Infinite intersection with real numbers I cannot wrap my head around something I did read in a math book. Maybe someone can tell me at which point I went wrong.
Background
The author defines the infinite intersection as follows:

$$\bigcap_{n \in M} A_{n} := \{ x\,|\,x \in A_{n}\:\text{ for all } n \in M \}$$

Later on the author brings up an example:

$$
M = \mathbb{N}, A_{n} := \Big\{ x \in \mathbb{R}\, \Big| \,0 < x < \frac{1}{n} \Big\}$$

And for this example the author states, that

$$
\bigcap_{n \in M} A_{n} = \emptyset
$$

Problem
I do not understand why the infinite intersection results in the empty set.
My thoughts

*

*$n$ ranges from $1$ to infinity (never reaching infinity) $\implies$ No $A_{n}$ should be empty, as it should contain at least $\frac{1}{n+1}$


*$A_n$ is the set of real numbers between $0$ and $\frac{1}{n}$ (both exclusive)

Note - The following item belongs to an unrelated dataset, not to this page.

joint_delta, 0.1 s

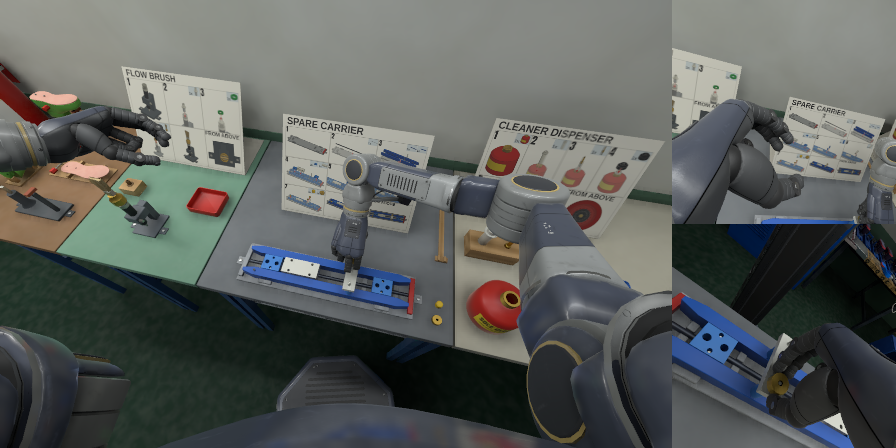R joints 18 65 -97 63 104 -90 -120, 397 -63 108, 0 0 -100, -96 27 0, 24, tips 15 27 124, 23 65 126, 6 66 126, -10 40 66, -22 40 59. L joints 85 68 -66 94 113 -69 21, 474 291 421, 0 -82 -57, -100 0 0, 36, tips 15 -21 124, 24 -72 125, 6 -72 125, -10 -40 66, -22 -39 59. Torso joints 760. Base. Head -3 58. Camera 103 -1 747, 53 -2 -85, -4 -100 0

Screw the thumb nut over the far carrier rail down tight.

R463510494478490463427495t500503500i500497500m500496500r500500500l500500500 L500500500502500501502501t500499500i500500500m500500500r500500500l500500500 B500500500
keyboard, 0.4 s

*$A_{n} \subsetneq A_{n-1}$ should be true


*So for any $j$, $k\in \mathbb{N}$ with $k \leq j$: $A_k$ contains at least $\frac{1}{j+1}$. Therefore the intersection of $A_n$ should contain at least this lowest element.
Example:
$A_1$ from $0$ to $1$
$A_2$ from $0$ to $\frac{1}{2}$
$A_3$ from $0$ to $\frac{1}{3}$
All of them contain the element $\frac{1}{4}$.
So basically my problem is, that I do not understand where I did make the mistake. Since my thoughts conflict with the statement, that the infinite intersection equals the empty set. Because in my imagination it contains at least one element which goes towards 0 but never reaches 0.
Thanks in advance for your time and effort.
 A: Yes, but $A_5$ doesn't contain $\frac14$.  For any $x>0$ there is an integer $N$ such that $x>\frac1N$.  Then for $n>N$, $x\notin A_n$.  Thus, there is no number in all of the $A_n$.
A: Let's suppose there was at least one number $x$ in the infinite intersection
$$
x \in \bigcap_{n \in M}A_n
$$
by the Archimedean property of real numbers, there is some natural number $N$ such that
$$
\frac{1}{N} < x
$$
and so ${x \notin A_N}$. Meaning we are forced to conclude
$$
x \notin \bigcap_{n \in M}A_n
$$
$x$ was arbitrary. This argument shows that the infinite intersection could not possibly have any elements inside, and so
$$
\bigcap_{n \in M}A_n = \emptyset
$$
TL;DR: for every number you believe is in the intersection, you can find some $A_N$ such that this number is not in $A_N$. Hence the intersection must be empty.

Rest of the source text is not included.